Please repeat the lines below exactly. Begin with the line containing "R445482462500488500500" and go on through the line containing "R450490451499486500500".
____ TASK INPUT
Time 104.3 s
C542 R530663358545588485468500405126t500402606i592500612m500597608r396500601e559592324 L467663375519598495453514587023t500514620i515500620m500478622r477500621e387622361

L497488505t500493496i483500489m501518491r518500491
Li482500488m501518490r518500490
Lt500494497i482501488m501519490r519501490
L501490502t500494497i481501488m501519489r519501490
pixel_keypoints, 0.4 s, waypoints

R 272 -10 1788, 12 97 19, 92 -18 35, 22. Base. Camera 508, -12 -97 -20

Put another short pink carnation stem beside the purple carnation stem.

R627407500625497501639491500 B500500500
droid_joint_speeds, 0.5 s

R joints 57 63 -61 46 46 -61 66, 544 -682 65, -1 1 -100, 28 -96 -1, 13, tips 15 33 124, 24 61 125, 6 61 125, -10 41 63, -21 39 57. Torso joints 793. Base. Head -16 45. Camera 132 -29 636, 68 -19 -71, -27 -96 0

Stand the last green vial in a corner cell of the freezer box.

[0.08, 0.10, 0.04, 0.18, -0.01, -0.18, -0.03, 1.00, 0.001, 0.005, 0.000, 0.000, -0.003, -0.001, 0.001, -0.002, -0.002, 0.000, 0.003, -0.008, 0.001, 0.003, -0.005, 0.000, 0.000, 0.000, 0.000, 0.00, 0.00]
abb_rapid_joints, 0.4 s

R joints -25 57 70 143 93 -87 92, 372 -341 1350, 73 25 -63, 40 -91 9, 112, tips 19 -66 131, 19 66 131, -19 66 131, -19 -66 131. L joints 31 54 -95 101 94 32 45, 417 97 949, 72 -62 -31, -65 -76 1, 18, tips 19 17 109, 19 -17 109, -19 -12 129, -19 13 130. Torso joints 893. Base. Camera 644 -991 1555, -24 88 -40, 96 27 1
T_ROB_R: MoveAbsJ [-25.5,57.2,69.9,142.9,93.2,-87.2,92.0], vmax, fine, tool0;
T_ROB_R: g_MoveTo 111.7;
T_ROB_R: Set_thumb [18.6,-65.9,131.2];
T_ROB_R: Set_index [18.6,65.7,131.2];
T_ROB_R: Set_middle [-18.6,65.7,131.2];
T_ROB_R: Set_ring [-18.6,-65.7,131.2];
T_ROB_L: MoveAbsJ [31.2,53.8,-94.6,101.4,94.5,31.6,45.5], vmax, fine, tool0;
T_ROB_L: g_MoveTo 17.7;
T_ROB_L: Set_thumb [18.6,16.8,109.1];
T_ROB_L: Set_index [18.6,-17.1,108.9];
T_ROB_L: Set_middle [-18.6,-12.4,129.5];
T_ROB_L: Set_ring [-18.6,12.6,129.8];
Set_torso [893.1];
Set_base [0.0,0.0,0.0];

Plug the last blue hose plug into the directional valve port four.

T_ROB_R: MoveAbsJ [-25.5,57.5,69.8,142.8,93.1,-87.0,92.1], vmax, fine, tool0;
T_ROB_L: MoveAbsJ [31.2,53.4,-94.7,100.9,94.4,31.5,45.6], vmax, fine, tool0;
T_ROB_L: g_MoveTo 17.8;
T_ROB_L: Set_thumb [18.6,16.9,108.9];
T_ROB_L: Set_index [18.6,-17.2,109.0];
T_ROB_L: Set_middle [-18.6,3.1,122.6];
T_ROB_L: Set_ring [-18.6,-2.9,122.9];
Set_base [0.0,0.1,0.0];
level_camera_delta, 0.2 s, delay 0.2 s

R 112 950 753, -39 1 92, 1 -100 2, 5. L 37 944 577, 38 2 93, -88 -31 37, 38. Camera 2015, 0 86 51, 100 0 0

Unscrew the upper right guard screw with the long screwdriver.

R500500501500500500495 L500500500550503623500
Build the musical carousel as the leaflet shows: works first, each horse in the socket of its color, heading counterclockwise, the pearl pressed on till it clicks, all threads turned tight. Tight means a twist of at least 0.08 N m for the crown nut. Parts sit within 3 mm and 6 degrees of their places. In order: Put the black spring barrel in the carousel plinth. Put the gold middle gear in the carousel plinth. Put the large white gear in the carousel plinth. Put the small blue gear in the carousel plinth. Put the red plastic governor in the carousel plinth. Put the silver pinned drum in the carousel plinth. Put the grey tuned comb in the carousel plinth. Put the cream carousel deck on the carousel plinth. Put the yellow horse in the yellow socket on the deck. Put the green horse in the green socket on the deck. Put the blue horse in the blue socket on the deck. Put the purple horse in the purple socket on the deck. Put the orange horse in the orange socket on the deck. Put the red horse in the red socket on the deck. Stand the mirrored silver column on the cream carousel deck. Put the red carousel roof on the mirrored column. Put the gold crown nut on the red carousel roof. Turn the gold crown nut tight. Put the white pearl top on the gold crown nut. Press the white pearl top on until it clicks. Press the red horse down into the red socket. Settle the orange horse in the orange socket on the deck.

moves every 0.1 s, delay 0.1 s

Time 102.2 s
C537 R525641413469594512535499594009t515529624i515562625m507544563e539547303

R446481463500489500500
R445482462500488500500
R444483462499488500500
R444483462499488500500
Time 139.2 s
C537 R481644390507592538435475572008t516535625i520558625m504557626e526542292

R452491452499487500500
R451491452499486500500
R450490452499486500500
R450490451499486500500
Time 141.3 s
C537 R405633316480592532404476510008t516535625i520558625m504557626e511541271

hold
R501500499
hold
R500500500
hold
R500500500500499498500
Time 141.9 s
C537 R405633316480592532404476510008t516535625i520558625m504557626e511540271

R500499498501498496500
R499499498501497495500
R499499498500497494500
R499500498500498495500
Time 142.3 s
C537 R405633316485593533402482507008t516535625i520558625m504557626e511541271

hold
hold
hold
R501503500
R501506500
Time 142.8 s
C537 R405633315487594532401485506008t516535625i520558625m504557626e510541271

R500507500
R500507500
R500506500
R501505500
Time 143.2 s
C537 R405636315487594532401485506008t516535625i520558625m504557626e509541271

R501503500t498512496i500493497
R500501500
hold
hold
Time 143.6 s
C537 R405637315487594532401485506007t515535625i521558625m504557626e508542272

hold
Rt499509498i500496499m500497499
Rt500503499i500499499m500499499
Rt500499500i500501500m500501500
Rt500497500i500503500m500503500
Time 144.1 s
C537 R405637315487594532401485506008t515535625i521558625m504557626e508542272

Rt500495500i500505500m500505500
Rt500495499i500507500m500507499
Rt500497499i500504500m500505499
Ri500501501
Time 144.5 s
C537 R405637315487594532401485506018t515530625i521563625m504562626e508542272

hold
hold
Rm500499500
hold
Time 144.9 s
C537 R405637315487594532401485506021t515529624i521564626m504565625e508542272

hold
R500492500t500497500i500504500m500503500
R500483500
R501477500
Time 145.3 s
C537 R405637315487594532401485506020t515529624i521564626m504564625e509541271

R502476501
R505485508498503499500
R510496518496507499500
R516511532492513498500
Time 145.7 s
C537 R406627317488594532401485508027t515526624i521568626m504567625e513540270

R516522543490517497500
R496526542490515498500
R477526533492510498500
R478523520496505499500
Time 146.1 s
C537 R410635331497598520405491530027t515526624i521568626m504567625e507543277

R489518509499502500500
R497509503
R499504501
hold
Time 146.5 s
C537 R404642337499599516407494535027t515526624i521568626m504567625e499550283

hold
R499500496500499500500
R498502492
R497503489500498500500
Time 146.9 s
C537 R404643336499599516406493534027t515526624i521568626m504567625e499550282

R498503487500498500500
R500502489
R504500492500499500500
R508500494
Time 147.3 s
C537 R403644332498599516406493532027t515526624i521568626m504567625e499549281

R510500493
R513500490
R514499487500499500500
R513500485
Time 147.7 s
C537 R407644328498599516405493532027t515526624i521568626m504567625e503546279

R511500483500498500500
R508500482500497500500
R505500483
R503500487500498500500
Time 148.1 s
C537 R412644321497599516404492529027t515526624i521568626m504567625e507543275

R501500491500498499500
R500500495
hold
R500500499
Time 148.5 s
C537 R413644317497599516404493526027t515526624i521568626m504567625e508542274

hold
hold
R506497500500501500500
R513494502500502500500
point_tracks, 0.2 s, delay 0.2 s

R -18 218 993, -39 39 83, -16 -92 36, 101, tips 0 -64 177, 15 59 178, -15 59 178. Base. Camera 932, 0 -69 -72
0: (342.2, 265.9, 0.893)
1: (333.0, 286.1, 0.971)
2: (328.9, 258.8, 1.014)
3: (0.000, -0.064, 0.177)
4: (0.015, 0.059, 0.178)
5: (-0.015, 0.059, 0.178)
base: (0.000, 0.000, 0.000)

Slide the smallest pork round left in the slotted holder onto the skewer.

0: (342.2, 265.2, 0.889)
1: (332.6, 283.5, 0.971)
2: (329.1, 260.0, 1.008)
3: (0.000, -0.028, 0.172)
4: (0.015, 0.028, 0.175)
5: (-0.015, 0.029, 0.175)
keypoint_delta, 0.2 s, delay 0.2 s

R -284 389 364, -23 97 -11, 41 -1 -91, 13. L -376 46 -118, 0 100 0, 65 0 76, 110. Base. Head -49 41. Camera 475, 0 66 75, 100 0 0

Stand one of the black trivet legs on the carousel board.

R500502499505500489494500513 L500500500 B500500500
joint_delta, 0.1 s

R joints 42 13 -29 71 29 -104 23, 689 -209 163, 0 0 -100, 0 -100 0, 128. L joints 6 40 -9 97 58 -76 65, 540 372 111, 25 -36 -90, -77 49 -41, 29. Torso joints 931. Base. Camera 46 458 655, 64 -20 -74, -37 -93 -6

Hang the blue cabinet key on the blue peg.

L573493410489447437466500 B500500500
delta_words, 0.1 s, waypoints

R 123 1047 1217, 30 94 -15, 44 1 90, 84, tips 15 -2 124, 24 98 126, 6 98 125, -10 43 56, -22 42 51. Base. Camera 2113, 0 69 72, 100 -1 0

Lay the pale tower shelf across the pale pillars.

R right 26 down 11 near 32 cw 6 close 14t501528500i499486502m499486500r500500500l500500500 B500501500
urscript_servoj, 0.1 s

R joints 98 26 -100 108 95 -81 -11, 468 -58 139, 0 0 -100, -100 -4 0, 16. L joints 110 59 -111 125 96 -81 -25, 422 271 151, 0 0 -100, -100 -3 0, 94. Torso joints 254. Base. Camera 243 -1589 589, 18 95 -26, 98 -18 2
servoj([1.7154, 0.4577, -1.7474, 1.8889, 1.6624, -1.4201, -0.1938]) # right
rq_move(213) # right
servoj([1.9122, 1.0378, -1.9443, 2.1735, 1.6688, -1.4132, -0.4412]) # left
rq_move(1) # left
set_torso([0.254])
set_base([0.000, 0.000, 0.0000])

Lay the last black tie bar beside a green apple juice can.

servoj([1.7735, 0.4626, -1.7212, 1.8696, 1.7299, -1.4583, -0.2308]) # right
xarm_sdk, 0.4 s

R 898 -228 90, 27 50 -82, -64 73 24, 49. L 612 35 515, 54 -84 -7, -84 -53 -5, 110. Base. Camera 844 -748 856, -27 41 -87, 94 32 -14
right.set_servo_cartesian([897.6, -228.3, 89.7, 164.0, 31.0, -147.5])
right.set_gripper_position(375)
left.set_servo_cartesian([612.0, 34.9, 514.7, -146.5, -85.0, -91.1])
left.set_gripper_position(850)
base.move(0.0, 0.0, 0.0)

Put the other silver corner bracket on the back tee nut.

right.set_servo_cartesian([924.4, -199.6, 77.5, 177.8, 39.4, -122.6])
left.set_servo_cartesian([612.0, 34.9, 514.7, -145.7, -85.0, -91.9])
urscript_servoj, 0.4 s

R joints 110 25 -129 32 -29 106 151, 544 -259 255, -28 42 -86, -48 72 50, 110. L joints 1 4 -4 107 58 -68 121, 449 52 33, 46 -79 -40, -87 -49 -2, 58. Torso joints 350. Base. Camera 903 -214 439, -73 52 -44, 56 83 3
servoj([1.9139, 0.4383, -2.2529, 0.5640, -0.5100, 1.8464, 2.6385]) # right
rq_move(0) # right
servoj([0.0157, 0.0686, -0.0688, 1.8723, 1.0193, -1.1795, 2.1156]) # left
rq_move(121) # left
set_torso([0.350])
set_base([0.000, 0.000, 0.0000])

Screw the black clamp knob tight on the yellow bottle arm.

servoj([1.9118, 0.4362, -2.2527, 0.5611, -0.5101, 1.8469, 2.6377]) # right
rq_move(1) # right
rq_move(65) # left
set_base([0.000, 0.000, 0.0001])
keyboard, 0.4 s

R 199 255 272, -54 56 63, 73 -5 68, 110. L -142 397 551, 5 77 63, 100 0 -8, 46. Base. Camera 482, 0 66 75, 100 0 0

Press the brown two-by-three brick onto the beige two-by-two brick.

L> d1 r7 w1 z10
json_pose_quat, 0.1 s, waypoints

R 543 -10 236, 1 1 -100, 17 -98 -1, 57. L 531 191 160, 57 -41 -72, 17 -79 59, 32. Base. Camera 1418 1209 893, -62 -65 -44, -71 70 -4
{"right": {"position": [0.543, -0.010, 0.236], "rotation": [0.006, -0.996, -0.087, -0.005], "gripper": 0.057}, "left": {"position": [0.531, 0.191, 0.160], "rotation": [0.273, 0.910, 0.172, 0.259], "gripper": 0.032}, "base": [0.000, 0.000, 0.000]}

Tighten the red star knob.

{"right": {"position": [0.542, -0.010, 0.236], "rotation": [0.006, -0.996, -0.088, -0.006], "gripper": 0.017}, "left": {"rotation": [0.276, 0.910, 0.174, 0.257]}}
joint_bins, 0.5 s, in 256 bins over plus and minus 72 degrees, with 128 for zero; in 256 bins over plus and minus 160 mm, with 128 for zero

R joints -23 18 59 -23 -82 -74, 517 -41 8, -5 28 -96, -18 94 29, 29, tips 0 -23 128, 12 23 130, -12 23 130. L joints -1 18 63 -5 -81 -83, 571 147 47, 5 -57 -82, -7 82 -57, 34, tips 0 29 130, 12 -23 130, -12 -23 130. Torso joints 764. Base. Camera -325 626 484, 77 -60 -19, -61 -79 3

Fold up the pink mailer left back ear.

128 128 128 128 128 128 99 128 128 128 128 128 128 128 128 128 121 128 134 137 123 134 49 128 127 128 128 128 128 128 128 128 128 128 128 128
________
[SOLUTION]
R445482462500488500500
R444483462499488500500
R444483462499488500500
Time 139.2 s
C537 R481644390507592538435475572008t516535625i520558625m504557626e526542292

R452491452499487500500
R451491452499486500500
R450490452499486500500
R450490451499486500500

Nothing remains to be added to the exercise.